Tree Notes is about trees -- especially native trees, trees for wildlife, and trees in history.

Showing posts with label old growth forests. Show all posts
Showing posts with label old growth forests. Show all posts

Sunday, February 14, 2010

Big white oak trees of the past

Giant oaks of the primeval forest


I came across an item in an old newspaper about a very large white oak that was harvested in Breckenridge County, Kentucky. It piqued my curiosity, so I located the stories of a few more big oaks that were cut from the virgin forests of the greater Ohio River valley. I've quoted four of the news items below.

As large as these white oaks were, they did not rival the size of a white oak that was cut in Holden, West Virginia, in 1938. That giant was reported to be the largest white oak in the world. It was 9 feet in diameter and nearly 100 feet tall, and it was estimated to contain 15,000 board feet of lumber.

Big Oak Log

It required ten horses to haul a big white oak log which was brought to town last week, by T. W. Sanders, to be shipped to Evansville[, Indiana, down the Ohio River]. The log measured out 1,519 feet, was 49 inches in diameter at the small end and 54 inches at the large end. It belonged to the timber firm of Cooper & Williams and was cut on a tract of land near Tar Springs. One of the finest lot of oak timber ever cut in the county was hauled to town this year from this tract of land, many logs out of several hundred averaging a thousand feet by measure.

Source: The Breckenridge news. (Cloverport, Ky.) November 02, 1904

Paris, [Kentucky,] May 17 [1900].--A big oak that has for many years been an object of Riley Howse in Nicholas county has been sold to Ossian Edwards, of Paris, for $110. It measured forty-five feet in circumference and seven feet five inches in diameter. Large crowds witnessed the fall of the monster tree.

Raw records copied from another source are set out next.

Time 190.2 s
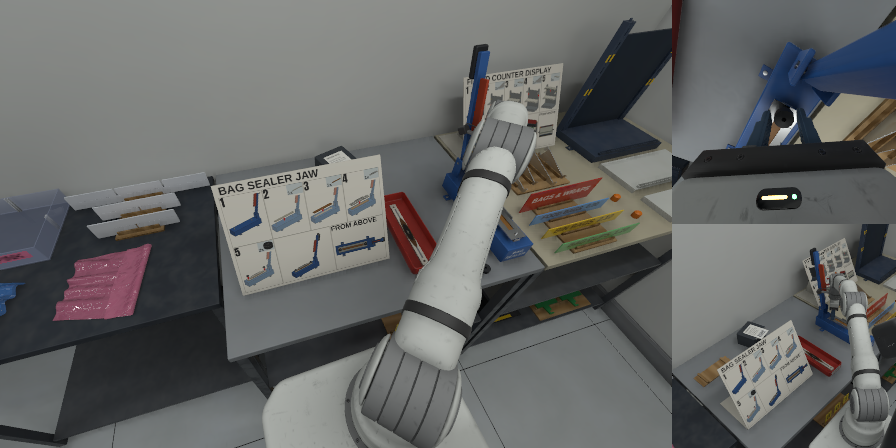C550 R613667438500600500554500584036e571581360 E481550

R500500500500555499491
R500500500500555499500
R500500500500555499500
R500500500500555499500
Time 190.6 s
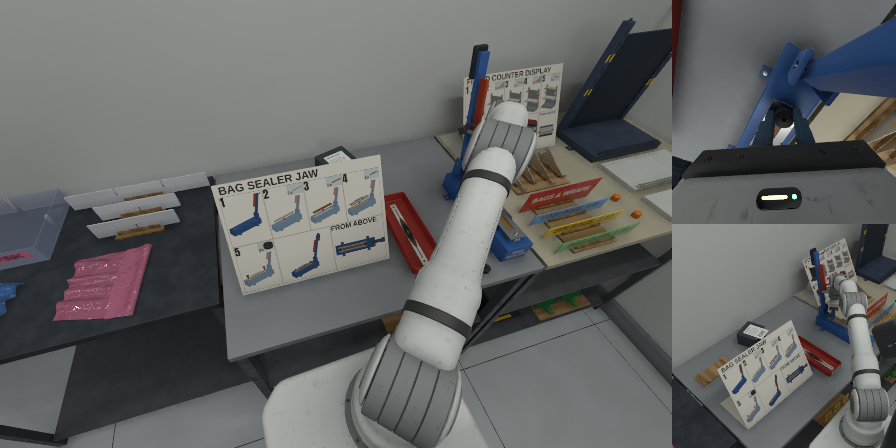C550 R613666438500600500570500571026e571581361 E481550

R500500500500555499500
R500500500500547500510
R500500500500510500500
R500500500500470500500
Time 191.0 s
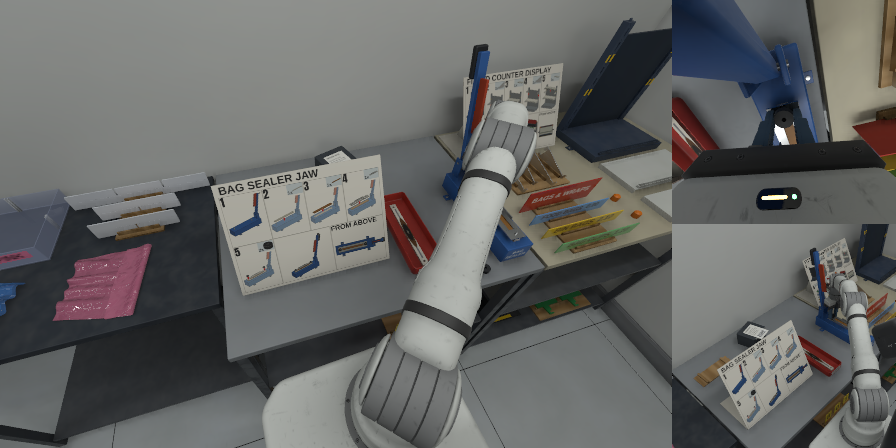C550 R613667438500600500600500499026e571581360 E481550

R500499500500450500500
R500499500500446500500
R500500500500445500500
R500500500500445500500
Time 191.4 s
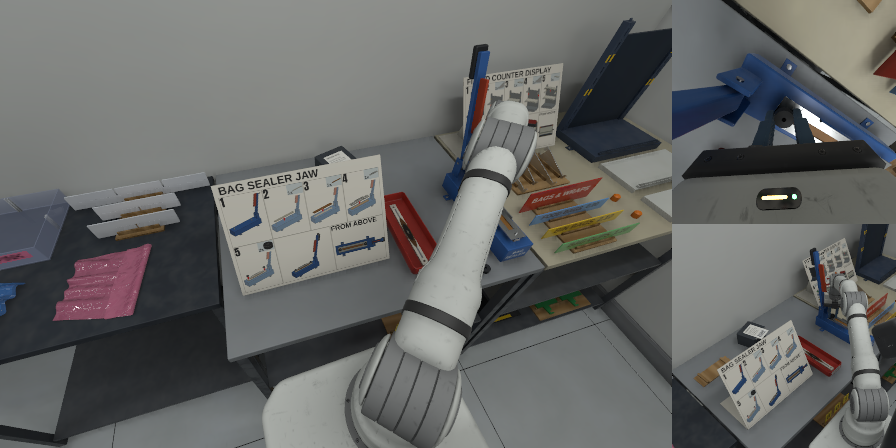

Source: Crittenden press. (Marion, Ky.) May 24, 1900

A Big White Oak
From the Chicago Tribune

A short time ago a New-York firm sent an agent to Scottsburg, Ind., to purchase a large white oak tree, which measured 27 feet in circumference. They bought the tree for $75, and set to work to get out as large a board as possible. The tree was felled and ripped up by means of a crosscut saw. They got out one board that was 10 inches thick, 5 feet 2-1/2 inches wide at the butt and 4 feet 8-1/2 inches wide at the top and 32 feet long. This board was loaded upon a broad-tread wagon to which two yoke of oxen and eight horses were hitched, and it took one whole day to remove it one and a half miles. This was probably the largest white oak tree in the United States.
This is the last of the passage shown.